Interactive without being overly Instumental

"The Library is interactive but, as an intelligent organism, it is not so easily instrumentalized. You succumb to its rhythms."[9]

  1. Fritz Saxl, “The History of Warburg’s Library (1886–1944),” in Aby Warburg: An Intellectual Biography,appendix to E. H. Gombrich (Oxford: Phaidon Press, 1986), 325–38.
  2. 2.0 2.1 Amanda Du Preez. 06 May 2020, Approaching Aby Warburg and Digital Art History from: The Routledge Companion to Digital Humanities and Art History Routledge Accessed on: 04 Jan 2024
  3. Michael P. Steinberg, “The Law of the Good Neighbor,” Common Knowledge 18, no. 1 (2012): 128.
  4. Nina Lager Vestberg, “Ordering, Searching, Finding,” Journal of Visual Culture 12, no. 3 (2013): 474.
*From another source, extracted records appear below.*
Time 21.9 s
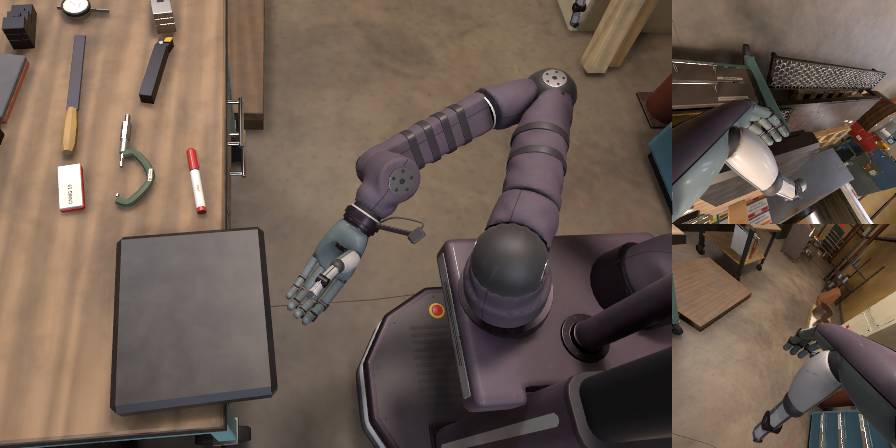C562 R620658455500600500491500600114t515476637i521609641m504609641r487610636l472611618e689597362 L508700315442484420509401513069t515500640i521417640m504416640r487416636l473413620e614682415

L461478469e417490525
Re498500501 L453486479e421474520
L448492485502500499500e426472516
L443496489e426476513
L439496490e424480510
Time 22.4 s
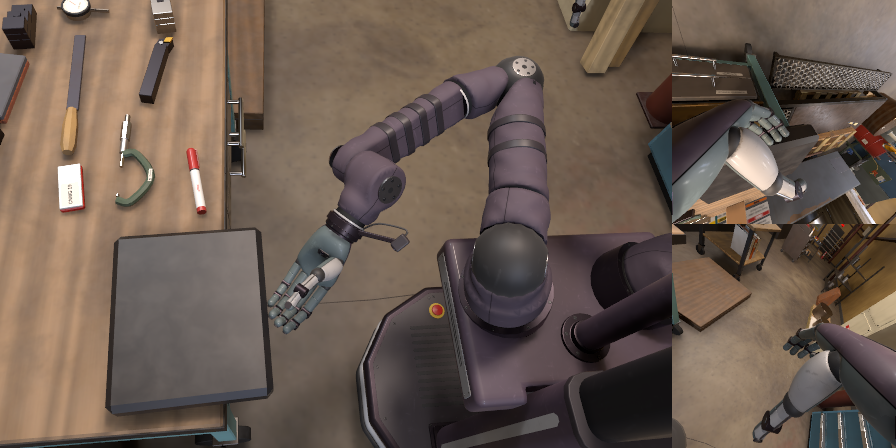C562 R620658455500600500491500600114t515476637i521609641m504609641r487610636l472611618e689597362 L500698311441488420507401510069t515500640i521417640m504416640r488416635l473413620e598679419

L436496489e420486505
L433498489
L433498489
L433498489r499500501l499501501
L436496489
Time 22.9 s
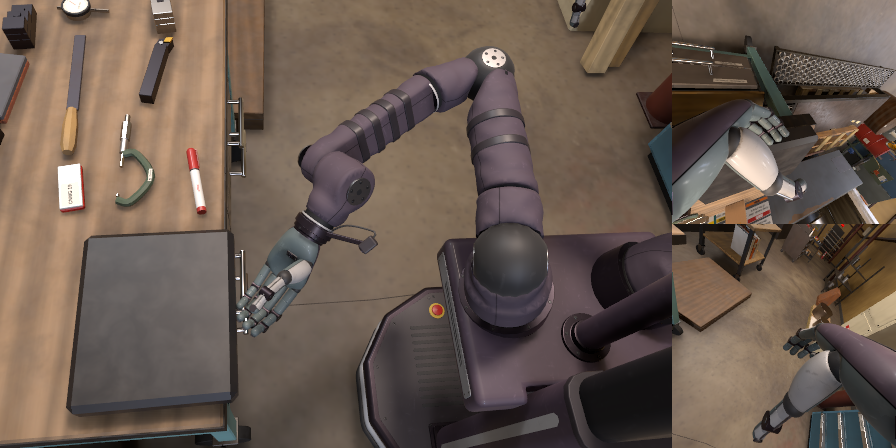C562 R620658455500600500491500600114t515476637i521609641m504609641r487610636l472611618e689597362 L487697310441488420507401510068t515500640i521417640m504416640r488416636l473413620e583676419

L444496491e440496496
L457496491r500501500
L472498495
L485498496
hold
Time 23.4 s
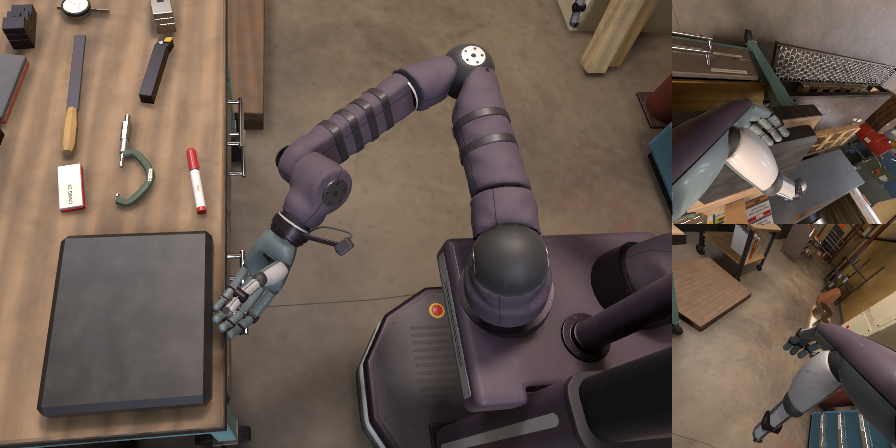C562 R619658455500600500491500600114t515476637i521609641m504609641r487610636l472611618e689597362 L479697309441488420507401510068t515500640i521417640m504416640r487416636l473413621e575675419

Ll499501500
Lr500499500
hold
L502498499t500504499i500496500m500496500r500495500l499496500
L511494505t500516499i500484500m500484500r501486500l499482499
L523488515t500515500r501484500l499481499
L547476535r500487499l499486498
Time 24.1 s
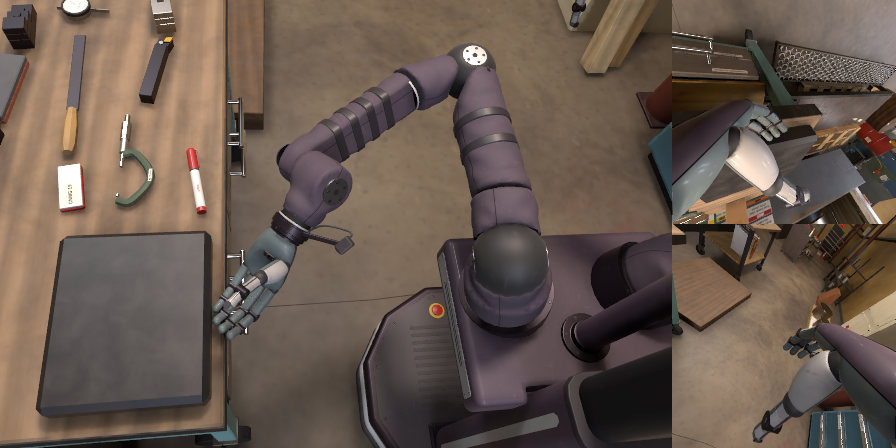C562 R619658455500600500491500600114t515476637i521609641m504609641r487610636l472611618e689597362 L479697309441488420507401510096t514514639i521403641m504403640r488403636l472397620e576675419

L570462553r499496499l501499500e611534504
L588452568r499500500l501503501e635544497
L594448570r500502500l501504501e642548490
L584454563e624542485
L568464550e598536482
  5. Nina Lager Vestberg, “Ordering, Searching, Finding,” Journal of Visual Culture 12, no. 3 (2013): 487
  6. 6.0 6.1 6.2 Bernd Scherer. “The Bilder Atlas in the 21st Century.” In Aby Warburg: Bilderatlas Mnemosyne The Original. London, Berlin: HKW, Haus der Kulturen der Welt, The Warburg Institute, Hatje Cantz, 2020. 9
  7. “The Making of Warburg’s Bilderatlas Mnemosyne.” In Aby Warburg: Bilderatlas Mnemosyne the Original. London, Berlin: HKW, Haus der Kulturen der Welt, The Warburg Institute, Hatje Cantz, 2020. 16
  8. Bill Sherman. “Under the Sign of Mnemosyne.” In Aby Warburg: Bilderatlas Mnemosyne The Original, London, Berlin: HKW, Haus der Kulturen der Welt, The Warburg Institute, Hatje Cantz, 2020. 8
  9. Christopher S. Wood, “Dromenon,” Common Knowledge 18, no. 1 (2012): 106–16.